Activated every Friday the 13th, the virus affects both .EXE and
.COM files and deletes any programs run on that day. An Indonesian
programmer releases the first anti-virus software for the brain
virus. The "Internet Worm" is released and crashed 5000
computers.
1989
IBM releases the first commercial anti-virus products. Intensive
anti-virus research commences. The "Dark Avenger" virus
appears.
1990
Symantec launches Norton AntiVirus, one of the first anti-virus
programs developed by a large company. Bulletin Boards (BBS) become
a common way for virus writers to share code.
1991
"Tequila" is the first widespread polymorphic virus found
in the wild. Polymorphic viruses make detection difficult for virus
scanners by changing their appearance with each new infection. Virus
construction kits can be downloaded from virus bulletin boards enabling
almost anyone to write a virus. 9% in early 1991 reported they had
experienced a virus attack. By the end of the year that figure increased
to 63%.
1992
1300 viruses are in existence, an increase of 420% from December
of 1990. The Michelangelo scare predicts 5 million computers will
crash on March 6. Only 5,000-10,000 actually go down.
1994
Good Times email hoax tears through the computer community. The
hoax warns of a malicious virus that will erase an entire hard drive
just by opening an email with the subject line "Good Times".
Though disproved, the hoax resurfaces every six to twelve months.
In England, the writer if the "Pathogen" virus is found
by Scotland Yard and sentenced to 18 months in jail. This is the
first prosecution.
1995
The "Concept" macro virus appears. Written in Microsoft's
WordBasic it can run on PCs and Macs running Microsoft Word. Being
so easy to write, macro viruses become extensively widespread.
1998
Currently harmless and yet to be found in the wild, StrangeBrew
is the first virus to infect Java files. The virus modifies CLASS
files to contain a copy of itself within the middle of the file's
code and to begin execution from the virus section.
1999
The Melissa virus, W97M/Melissa, executes a macro in a document
attached to an email, which forwards the document to 50 people in
the user's Outlook address book. The virus also infects other Word
documents and subsequently mails them out as attachments. Melissa
spread faster than any other previous virus and infected hundreds
of thousands of PCs.
The "Chernobyl" virus hit in April making
the hard drvie inaccessible causing wide spread damage.

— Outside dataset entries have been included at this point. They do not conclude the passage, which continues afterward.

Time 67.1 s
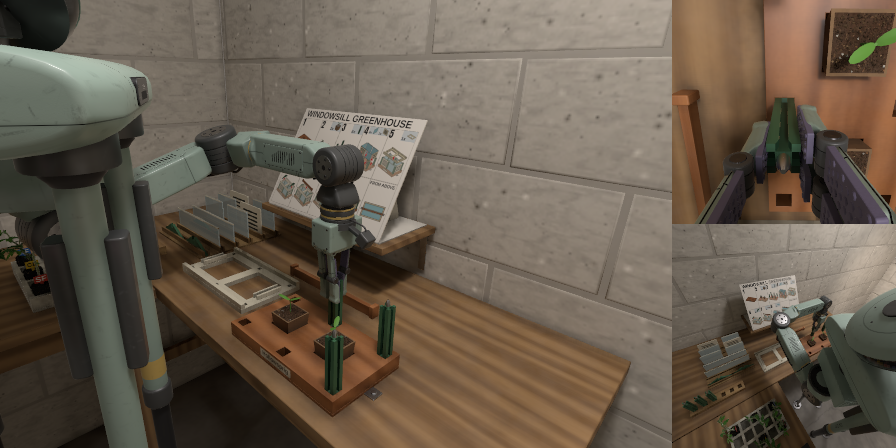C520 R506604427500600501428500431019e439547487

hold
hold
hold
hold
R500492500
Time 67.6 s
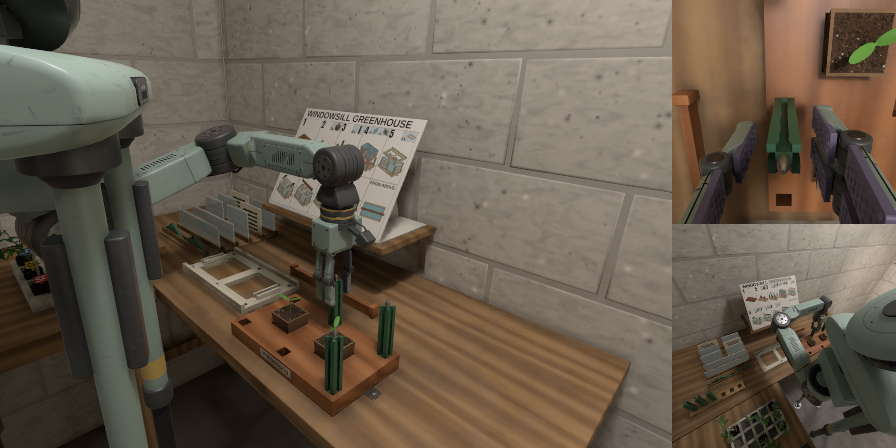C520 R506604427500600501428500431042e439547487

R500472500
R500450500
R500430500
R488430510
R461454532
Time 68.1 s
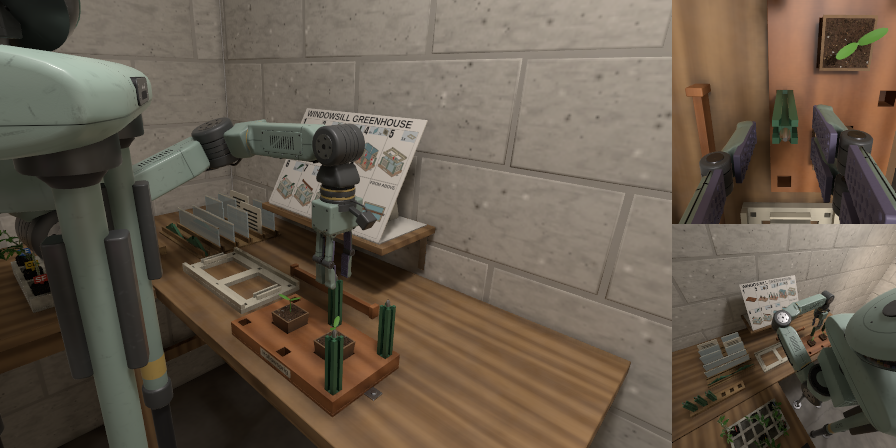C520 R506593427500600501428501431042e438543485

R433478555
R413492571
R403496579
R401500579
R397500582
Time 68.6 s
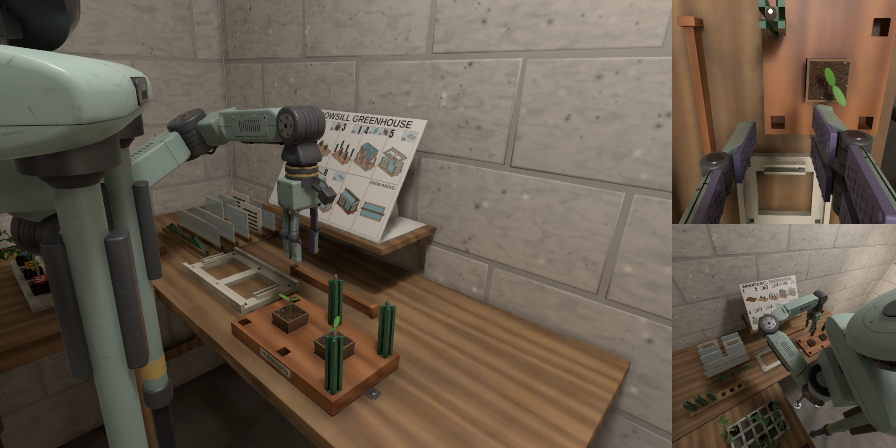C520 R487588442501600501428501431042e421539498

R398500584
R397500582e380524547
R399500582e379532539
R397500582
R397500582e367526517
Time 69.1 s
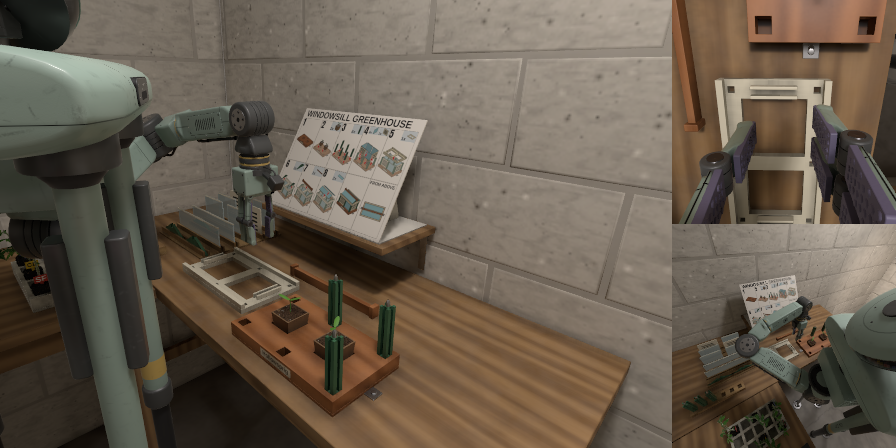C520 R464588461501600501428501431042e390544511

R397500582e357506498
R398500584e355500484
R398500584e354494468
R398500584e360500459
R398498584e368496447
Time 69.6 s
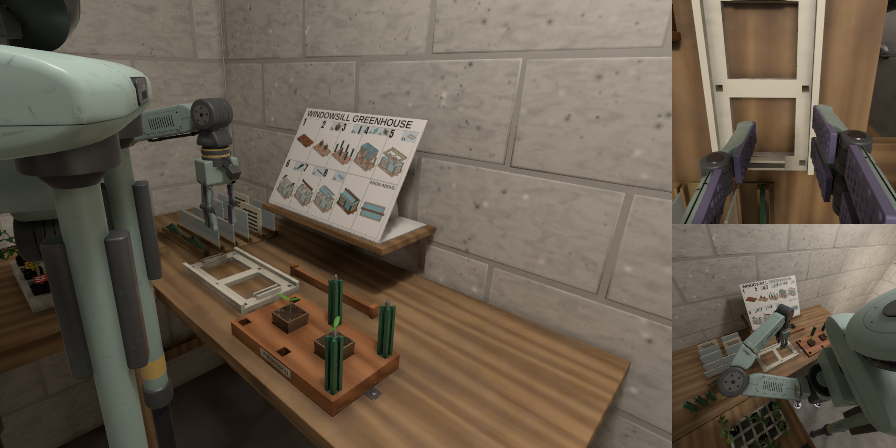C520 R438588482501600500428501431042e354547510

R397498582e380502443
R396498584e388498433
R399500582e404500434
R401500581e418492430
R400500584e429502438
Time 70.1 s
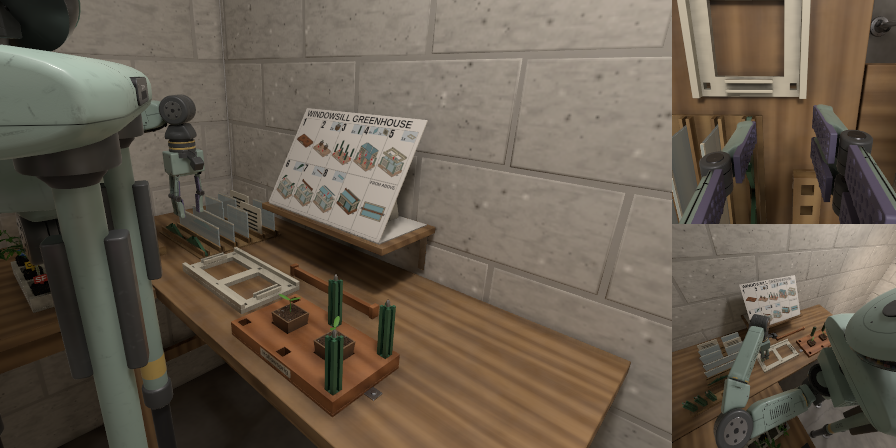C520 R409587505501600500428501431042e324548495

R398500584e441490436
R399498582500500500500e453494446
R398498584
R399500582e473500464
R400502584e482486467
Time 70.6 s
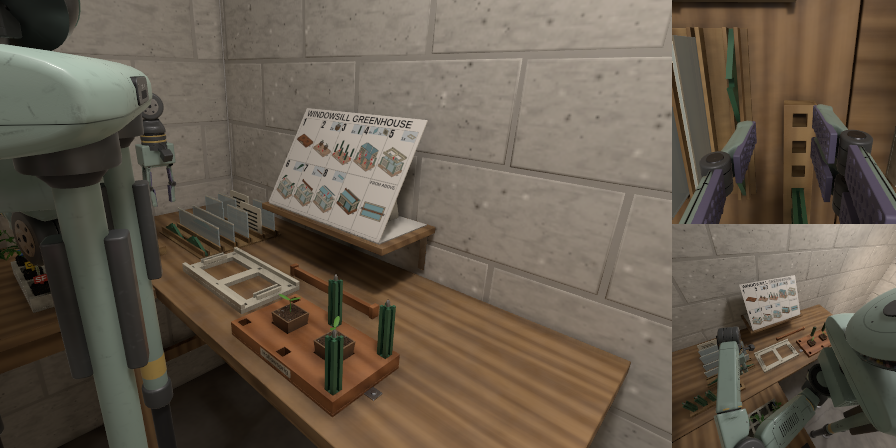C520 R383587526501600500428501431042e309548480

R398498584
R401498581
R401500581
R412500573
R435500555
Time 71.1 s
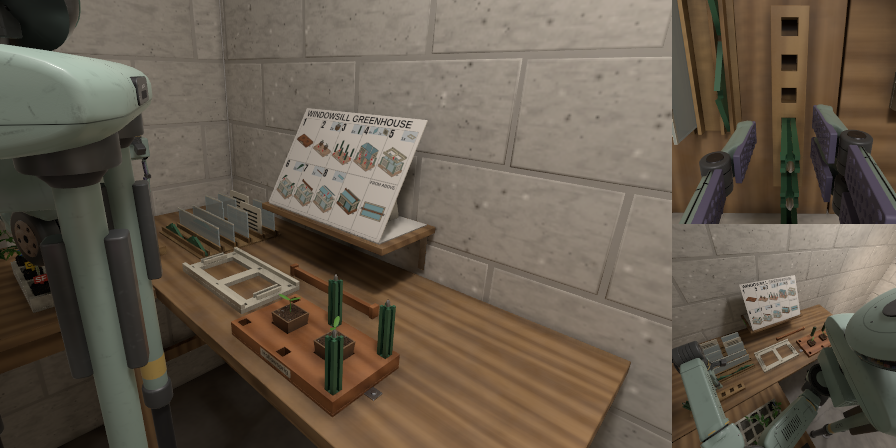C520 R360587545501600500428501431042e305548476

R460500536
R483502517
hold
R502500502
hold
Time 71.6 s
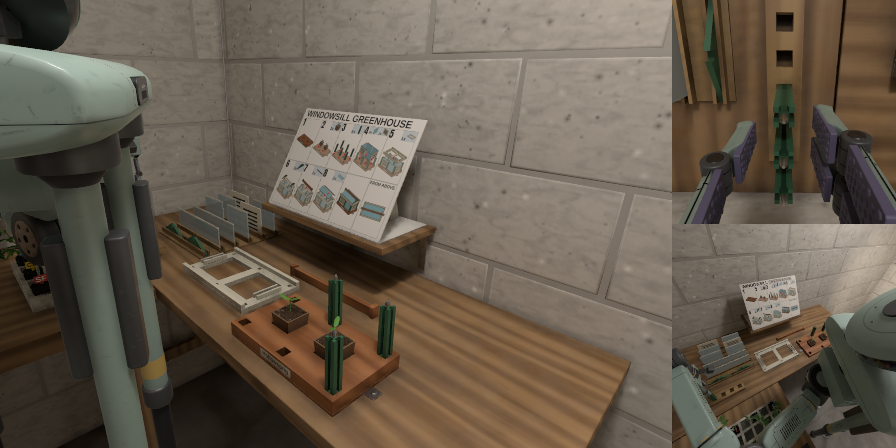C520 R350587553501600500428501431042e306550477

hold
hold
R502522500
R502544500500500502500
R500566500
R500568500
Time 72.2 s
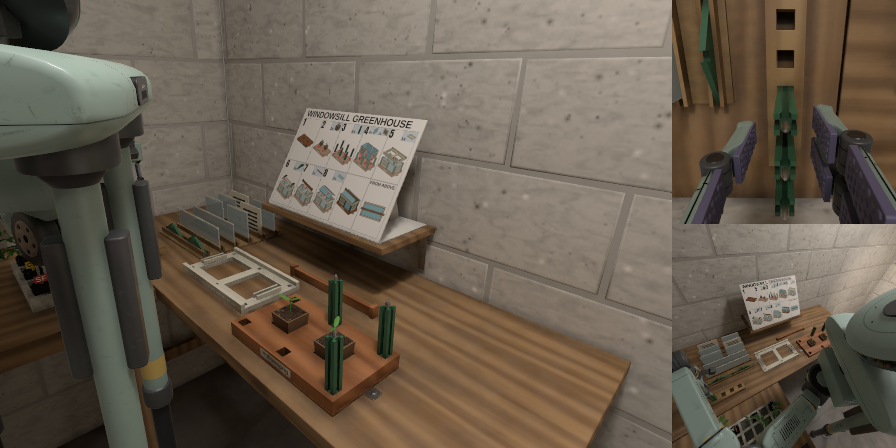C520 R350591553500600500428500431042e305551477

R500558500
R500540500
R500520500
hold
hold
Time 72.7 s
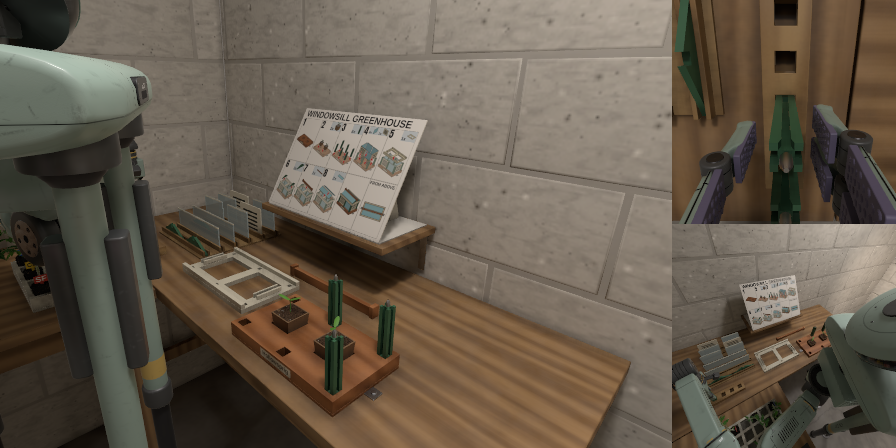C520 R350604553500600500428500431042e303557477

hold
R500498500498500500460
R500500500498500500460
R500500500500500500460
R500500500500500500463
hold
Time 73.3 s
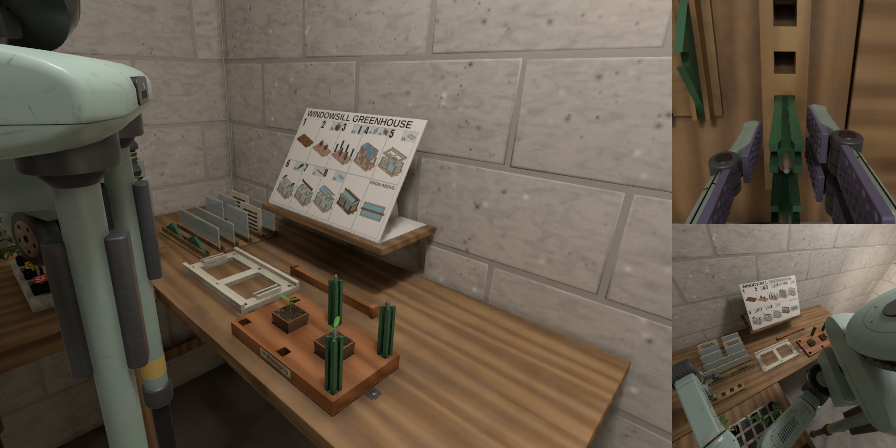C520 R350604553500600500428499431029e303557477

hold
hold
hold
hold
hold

Tristate is the first multi-program macro virus;
it infects Word, Excel, and PowerPoint files.
Bubbleboy is the first worm that would activate
when a user simply opened and E-mail message in Microsoft Outlook
(or previewed the message in Outlook Express). No attachment is
necessary. Bubbleboy was the proof of concept; Kak spread widely
using this technique.
2000
The "Love Bug", also known as the "ILoveYou"
and "LoveLetter" virus, sends itself out via Outlook,
much like Melissa. From the Phillipines, the virus comes as a VBS
attachment and deletes files, including MP3, MP2, and JPG. It also
sends usernames and passwords to the virus' author. "LoveLetter"
spread over the US and Europe in 6 hours and infected 2.5 million
PCs causing an estimated $8.7 billion in damage.
"W97M.Resume.A", a new variation of
the "Melissa" virus, is determined to be in the wild.
The "resume" virus acts much like "Melissa",
using a Word macro to infect Outlook and spread itself.
The "Stages" virus, disguised as a joke
email about the stages of life, spreads across the Internet. Unlike
previous viruses, "Stages" is hidden in an attachment
with a false ".txt" extension, making it easier to lure
recipients into opening it. Until now, it has generally been safe
to assume the text files are safe.
August 2000 saw the first Trojan developed for
the Palm PDA. Called "Liberty" and developed by Aaron
Ardiri the co-developer of the Palm Game Boy emulator Liberty, the
Trojan was developed as an uninstall program and was distributed
to a few people to help foil those who would steal the actual software.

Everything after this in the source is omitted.